R分析
RStudio简介
Rstudio:https://www.rstudio.com/products/rstudio/download/ 使用免費版的就夠用了。
功能:History,Environment,Plot,Dataset View,CLI,Script,GIT。
收費的是BS架構,可以看到Dataset顯示的js。
1. 查看数据
str
head
tail
dim
names
summary
class
levels:显示各个水平
length
attributes
nrow
ncol
2. 数据预处理
抽样
NA值处理
判断
is.na
取众数
# Since many passengers embarked at Southampton, we give them the value S.
all_data$Embarked[c(62, 830)] <- "S"
取中位数
all_data$Fare[1044] <- median(all_data$Fare, na.rm = TRUE)
取拟合回归值(连续变量)
# This time you give method = "anova" since you are predicting a continuous variable.
library(rpart)
predicted_age <- rpart(Age ~ Pclass + Sex + SibSp + Parch + Fare + Embarked + Title + family_size,
data = all_data[!is.na(all_data$Age),], method = "anova")

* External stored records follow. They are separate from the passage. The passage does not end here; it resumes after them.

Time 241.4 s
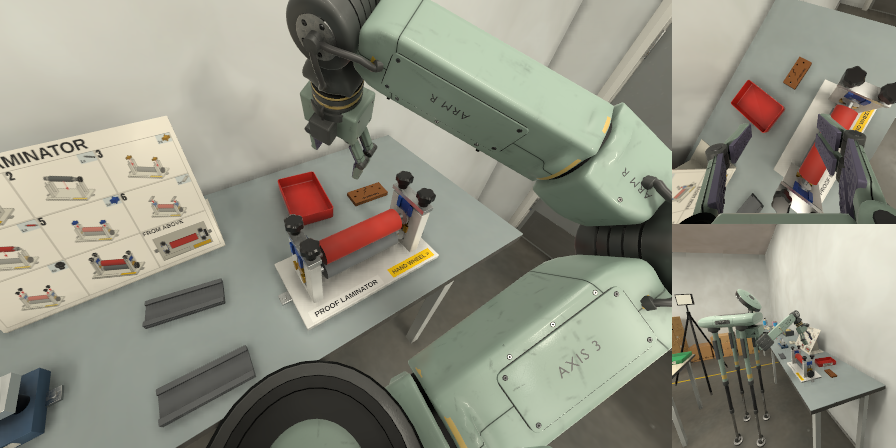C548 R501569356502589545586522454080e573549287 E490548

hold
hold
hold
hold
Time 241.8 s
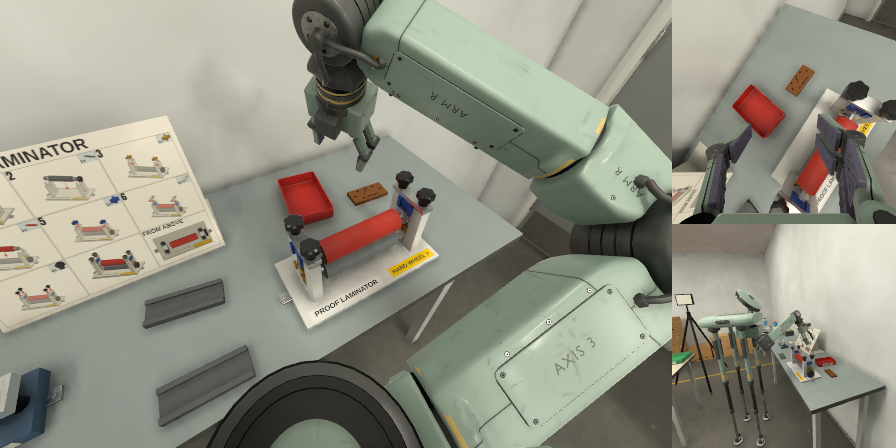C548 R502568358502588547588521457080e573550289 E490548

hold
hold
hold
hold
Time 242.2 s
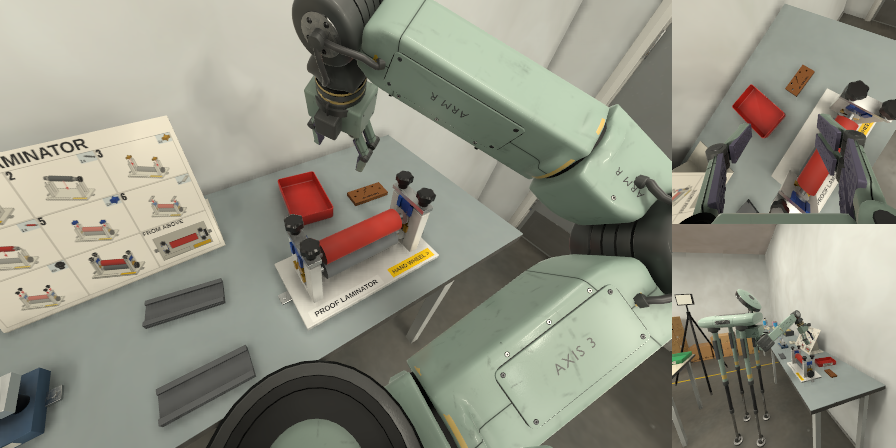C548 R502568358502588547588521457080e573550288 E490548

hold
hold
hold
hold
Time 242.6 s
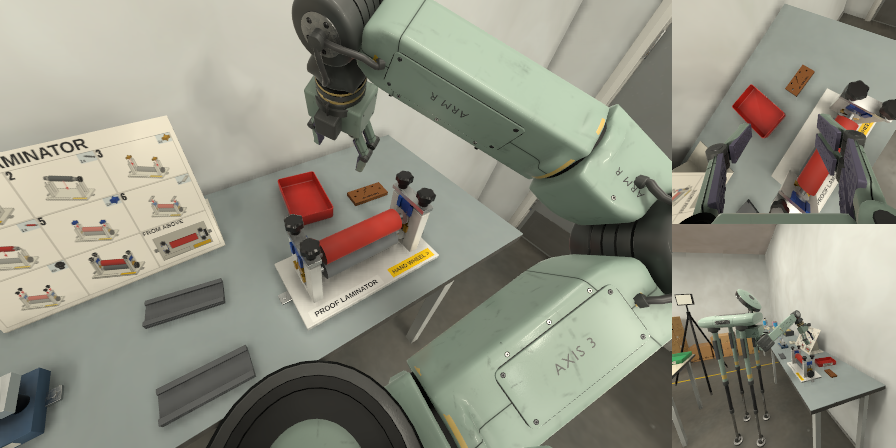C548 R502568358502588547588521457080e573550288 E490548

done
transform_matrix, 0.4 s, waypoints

all_data$Age[is.na(all_data$Age)] <- predict(predicted_age, all_data[is.na(all_data$Age),])
选取非空数据集来拟合,预测空数据集。
类型转化
as.factor(Survived)
离散化
二分离散
train$Child[train$Age] <- 0
train$Child[train$Age<18] <- 1
分段离散
<10
[10,20)
[20,30)
[30,+)
增加列和删除列
test$Survived <- rep(0,418)
test$Child <- NULL
构造数据框
my_solution <- data.frame(PassengerId = test$PassengerId, Survived = my_prediction)
划分 Training & Test
训练集和测试集的构造比较好的是随机混洗,且采用多级机制。
混洗:
n <- nrow(titanic) #总的行数
shuffled <- titanic[sample(n),] #Shuffle the dataset, call the result shuffled
安装7:3的比例划分:
train <- shuffled[1:round(0.7 * n),]
test <- shuffled[(round(0.7 * n) + 1):n,]
3. 建模
机器学习的特点:
It actually involves making predictions about observations based on previous information.

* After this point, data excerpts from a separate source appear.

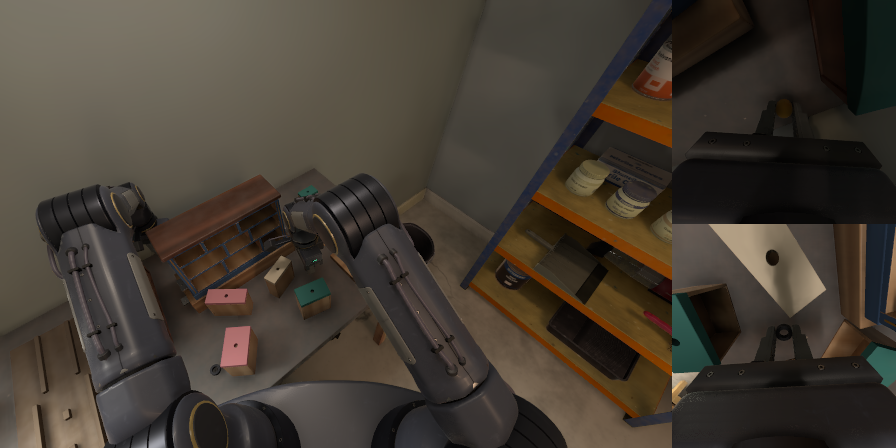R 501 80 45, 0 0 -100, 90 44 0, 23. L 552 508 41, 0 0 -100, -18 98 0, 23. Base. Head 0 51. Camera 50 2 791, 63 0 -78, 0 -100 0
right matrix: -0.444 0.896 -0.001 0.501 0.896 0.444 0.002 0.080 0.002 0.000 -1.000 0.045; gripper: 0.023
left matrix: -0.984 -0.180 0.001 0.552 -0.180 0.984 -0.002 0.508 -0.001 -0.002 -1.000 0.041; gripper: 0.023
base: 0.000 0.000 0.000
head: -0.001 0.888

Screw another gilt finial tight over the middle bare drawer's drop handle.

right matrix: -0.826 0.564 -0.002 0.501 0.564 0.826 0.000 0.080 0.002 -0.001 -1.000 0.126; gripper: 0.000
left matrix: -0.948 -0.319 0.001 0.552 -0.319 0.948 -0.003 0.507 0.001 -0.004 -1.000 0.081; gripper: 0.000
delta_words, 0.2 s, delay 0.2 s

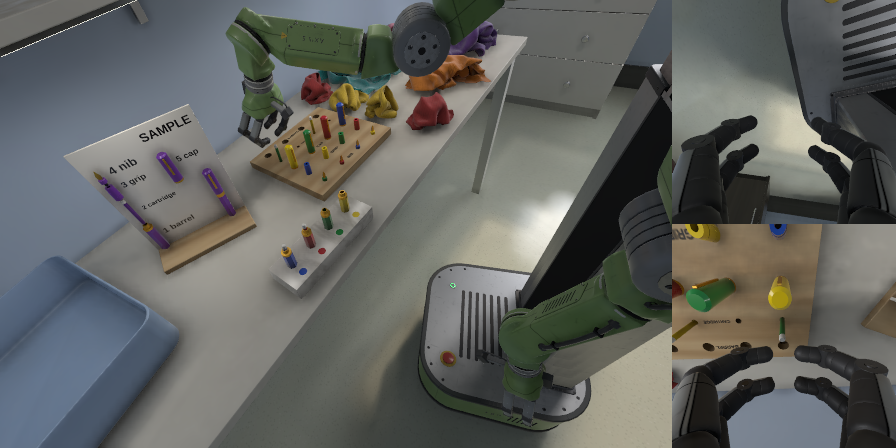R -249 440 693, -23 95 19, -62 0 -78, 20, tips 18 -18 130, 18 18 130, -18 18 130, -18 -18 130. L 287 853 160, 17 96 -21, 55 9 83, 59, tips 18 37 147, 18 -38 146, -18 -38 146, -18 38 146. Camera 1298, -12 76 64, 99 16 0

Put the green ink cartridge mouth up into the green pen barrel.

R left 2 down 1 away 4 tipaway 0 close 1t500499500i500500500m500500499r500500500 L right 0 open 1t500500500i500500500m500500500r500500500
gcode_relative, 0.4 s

分类Classfication,聚类Clustering,回归Regression
选择算法
交叉验证
Cross Validation.
set.seed(1)
accs <- rep(0,6) #初始化精度向量
for (i in 1:6) {
# 索引,按照六份的比例
indices <- (((i-1) * round((1/6)*nrow(shuffled))) + 1):
((i*round((1/6) * nrow(shuffled))))
train <- shuffled[-indices,]
test <- shuffled[indices,]
# 建模
tree <- rpart(Survived ~ ., train, method = "class")
# 预测
pred <- predict(tree,test,type="class")
# Assign the confusion matrix to conf
conf <- table(test$Survived,pred)
# 计算精度
accs[i] <- sum(diag(conf))/sum(conf)
}
# 取精度的平均值
mean(accs)
4. 特征提取
- Feature engineering really boils down to(歸結到) the human element in machine learning.

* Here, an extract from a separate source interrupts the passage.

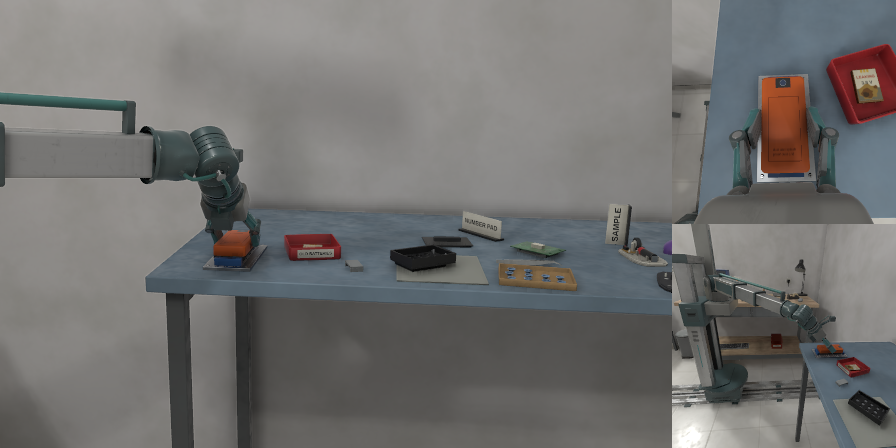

- How much you understand the data, with your human intuition and creativity, can make the difference.
- Enter feature engineering: creatively engineering your own features by combining the different existing variables.
- In fact, feature engineering has been described as easily the most important factor in determining the success or failure of your predictive model.